Exoplanètes
Exoplanètes, David Fossé et Manchu, Belin, 2018, 159 p.
En 1862, l'astronome Camille Flammarion était congédié de l'Observatoire de Paris pour avoir publié La Pluralités des mondes habités, un ouvrage dans lequel il se déclarait convaincu de l'existence de la vie ailleurs dans l'univers. 150 ans plus tard, les techniques d'observation les plus pointues sont en passe de donner raison à l'infortuné successeur de Galilée.
Le basculement a lieu le 6 octobre 1995. Ce jour-là, Michel Mayor et Didier Queloz de l'observatoire de Genève annoncent officiellement la découverte de la première exoplanète : 51 Pegasis b. Deux fois plus grosse que Jupiter et orbitant autour de son étoile en à peine 4 heures, la première exoplanète est une anomalie qui ne rentre dans aucun modèle communément admis.
Aujourd'hui, les scientifiques ont découvert près de 4000
planètes extrasolaires parmi les centaines de milliards qu'on devine
dans notre seule galaxie. L'échantillon est dérisoire mais laisse
apparaître une diversité surprenante. Planètes-océan, systèmes
planétaires compacts qui tiendraient dans l'orbite de Mercure,
géantes gazeuses qui s'évaporent, planètes à trois soleils,
planètes métalliques ou de diamant.... Non
seulement la pluralité des mondes est une réalité, mais elle est
de surcroît totalement extravagante !
Une lune grosse comme Uranus
Pour
les excellentes éditions Belin, c'est un sujet en or.

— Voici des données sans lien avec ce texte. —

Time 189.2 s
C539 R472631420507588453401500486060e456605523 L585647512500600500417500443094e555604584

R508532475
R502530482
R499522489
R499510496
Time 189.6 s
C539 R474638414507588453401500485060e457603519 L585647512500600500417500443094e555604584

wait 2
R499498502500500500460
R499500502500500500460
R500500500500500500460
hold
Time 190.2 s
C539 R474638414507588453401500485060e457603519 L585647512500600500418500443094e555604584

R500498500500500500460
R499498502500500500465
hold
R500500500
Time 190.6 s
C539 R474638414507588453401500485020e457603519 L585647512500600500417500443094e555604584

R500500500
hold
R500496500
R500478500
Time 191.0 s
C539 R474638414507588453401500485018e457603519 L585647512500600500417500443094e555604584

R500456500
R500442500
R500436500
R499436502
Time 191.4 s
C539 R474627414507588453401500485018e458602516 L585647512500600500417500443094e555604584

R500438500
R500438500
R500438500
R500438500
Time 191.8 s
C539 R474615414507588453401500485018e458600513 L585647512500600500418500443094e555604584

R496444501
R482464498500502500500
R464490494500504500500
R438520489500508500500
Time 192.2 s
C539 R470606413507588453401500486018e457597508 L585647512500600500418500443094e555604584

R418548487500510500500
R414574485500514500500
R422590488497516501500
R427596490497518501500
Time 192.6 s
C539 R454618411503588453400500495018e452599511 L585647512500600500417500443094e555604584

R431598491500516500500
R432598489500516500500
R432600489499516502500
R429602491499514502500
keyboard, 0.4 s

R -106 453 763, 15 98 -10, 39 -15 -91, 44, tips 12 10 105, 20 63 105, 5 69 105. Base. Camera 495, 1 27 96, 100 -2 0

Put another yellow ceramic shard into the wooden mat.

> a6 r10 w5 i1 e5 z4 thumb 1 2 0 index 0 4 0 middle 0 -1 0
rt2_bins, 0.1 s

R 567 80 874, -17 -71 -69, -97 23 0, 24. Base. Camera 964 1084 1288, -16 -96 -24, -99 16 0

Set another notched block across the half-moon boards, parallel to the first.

Car si le
bestiaire des exomondes est follement varié, sa description repose
sur des techniques et des données particulièrement arides.
Exoplanètes
relève le gant de la vulgarisation grâce à la collaboration
étroite entre David Fossé, docteur en astrophysique et rédacteur
en chef adjoint du magazine Ciel & Espace, et Manchu, célèbre
illustrateur de science-fiction.
Le
résultat est extraordinaire. Cocktail de rigueur scientifique et
d'imagination graphique, cet ouvrage ne requiert guère de bagages
cosmologiques pour comprendre les concepts de zone habitable, de
résonance orbitale ou de détection par les vitesses radiales. On y
croise des mondes étranges aux climats les plus improbables. Des
mondes de toutes tailles : super-Terres, mini-Neptunes ou quasi
étoiles en attendant qu'une nouvelle découverte ruine les précaires
catégories des exoplanétologues. Quant à la première exolune
repérée le mois dernier, elle aurait la taille d'Uranus...
L'éternelle errance des orphelines
Jusqu'à
la preuve du contraire, toutes les planètes naissent dans le halo de
leur jeune étoile. Les conditions initiales d'un système solaire
préfigurent le nombre, la taille et les caractéristiques
physico-chimiques des planètes. Mais tout n'est que mouvement dans
l'univers et selon certains chercheurs, un tiers des planètes de
notre galaxie seraient orphelines, éjectées de leur système
solaire et dérivant dans le vide interstellaire à la suite d'un
quelconque cataclysme.
La plupart restent pourtant chevillées à leur étoile jusqu'à la fin. C'est le cas de Poltergeist, malheureuse planète orbitant autour de Liche, un pulsar à la densité titanesque. Quel temps fait-il aujourd'hui sur Poltergeist ? Comme hier, il fait fluorescent car ce monde de train fantôme est perpétuellement balayé par les décharges électromagnétiques de son étoile morte.
Il
va de soi qu'un tel pandémonium est peu propice à la vie. Ce qui
n'est pas le cas de certains corps célestes répondant aux critères
d'habitabilité. Leur détection est délicate car la plupart des
planètes rocheuses passent actuellement sous le radar. On en saura
probablement davantage après le lancement prévu dans les prochaines
années d'appareils plus performants. Alors lecteur, faisons un
pari : la vie extraterrestre sera découverte de notre vivant ! D'ici là, l'Exoplanètes de Fossé et Manchu constitue une passionnante mise en bouche.